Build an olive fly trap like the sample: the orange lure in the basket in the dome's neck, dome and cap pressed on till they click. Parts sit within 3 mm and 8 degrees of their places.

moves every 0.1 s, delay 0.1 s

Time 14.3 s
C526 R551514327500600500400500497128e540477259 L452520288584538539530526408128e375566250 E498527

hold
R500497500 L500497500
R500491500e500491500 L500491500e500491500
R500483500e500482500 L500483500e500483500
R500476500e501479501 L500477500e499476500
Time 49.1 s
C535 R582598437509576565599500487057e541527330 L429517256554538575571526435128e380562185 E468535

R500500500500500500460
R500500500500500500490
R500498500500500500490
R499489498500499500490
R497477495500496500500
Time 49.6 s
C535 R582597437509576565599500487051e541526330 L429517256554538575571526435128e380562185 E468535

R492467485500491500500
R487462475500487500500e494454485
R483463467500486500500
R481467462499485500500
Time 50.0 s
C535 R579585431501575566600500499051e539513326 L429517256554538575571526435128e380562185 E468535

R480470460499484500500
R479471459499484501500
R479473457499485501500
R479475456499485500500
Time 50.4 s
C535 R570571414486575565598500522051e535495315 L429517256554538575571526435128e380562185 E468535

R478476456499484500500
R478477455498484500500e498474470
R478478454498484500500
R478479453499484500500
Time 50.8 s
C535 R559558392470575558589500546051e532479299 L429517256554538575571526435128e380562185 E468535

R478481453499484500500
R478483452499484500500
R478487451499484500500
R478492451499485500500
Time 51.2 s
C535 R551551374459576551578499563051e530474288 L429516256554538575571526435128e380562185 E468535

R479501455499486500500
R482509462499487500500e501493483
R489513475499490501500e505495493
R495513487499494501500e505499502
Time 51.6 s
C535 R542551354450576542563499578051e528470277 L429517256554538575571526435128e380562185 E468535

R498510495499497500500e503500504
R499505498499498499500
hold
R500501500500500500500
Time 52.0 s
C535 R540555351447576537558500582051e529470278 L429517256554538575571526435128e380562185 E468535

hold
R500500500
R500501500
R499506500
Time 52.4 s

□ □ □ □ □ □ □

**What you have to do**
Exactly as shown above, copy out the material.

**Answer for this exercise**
Build an olive fly trap like the sample: the orange lure in the basket in the dome's neck, dome and cap pressed on till they click. Parts sit within 3 mm and 8 degrees of their places.

moves every 0.1 s, delay 0.1 s

Time 14.3 s
C526 R551514327500600500400500497128e540477259 L452520288584538539530526408128e375566250 E498527

hold
R500497500 L500497500
R500491500e500491500 L500491500e500491500
R500483500e500482500 L500483500e500483500
R500476500e501479501 L500477500e499476500
Time 49.1 s
C535 R582598437509576565599500487057e541527330 L429517256554538575571526435128e380562185 E468535

R500500500500500500460
R500500500500500500490
R500498500500500500490
R499489498500499500490
R497477495500496500500
Time 49.6 s
C535 R582597437509576565599500487051e541526330 L429517256554538575571526435128e380562185 E468535

R492467485500491500500
R487462475500487500500e494454485
R483463467500486500500
R481467462499485500500
Time 50.0 s
C535 R579585431501575566600500499051e539513326 L429517256554538575571526435128e380562185 E468535

R480470460499484500500
R479471459499484501500
R479473457499485501500
R479475456499485500500
Time 50.4 s
C535 R570571414486575565598500522051e535495315 L429517256554538575571526435128e380562185 E468535

R478476456499484500500
R478477455498484500500e498474470
R478478454498484500500
R478479453499484500500
Time 50.8 s
C535 R559558392470575558589500546051e532479299 L429517256554538575571526435128e380562185 E468535

R478481453499484500500
R478483452499484500500
R478487451499484500500
R478492451499485500500
Time 51.2 s
C535 R551551374459576551578499563051e530474288 L429516256554538575571526435128e380562185 E468535

R479501455499486500500
R482509462499487500500e501493483
R489513475499490501500e505495493
R495513487499494501500e505499502
Time 51.6 s
C535 R542551354450576542563499578051e528470277 L429517256554538575571526435128e380562185 E468535

R498510495499497500500e503500504
R499505498499498499500
hold
R500501500500500500500
Time 52.0 s
C535 R540555351447576537558500582051e529470278 L429517256554538575571526435128e380562185 E468535

hold
R500500500
R500501500
R499506500
Time 52.4 s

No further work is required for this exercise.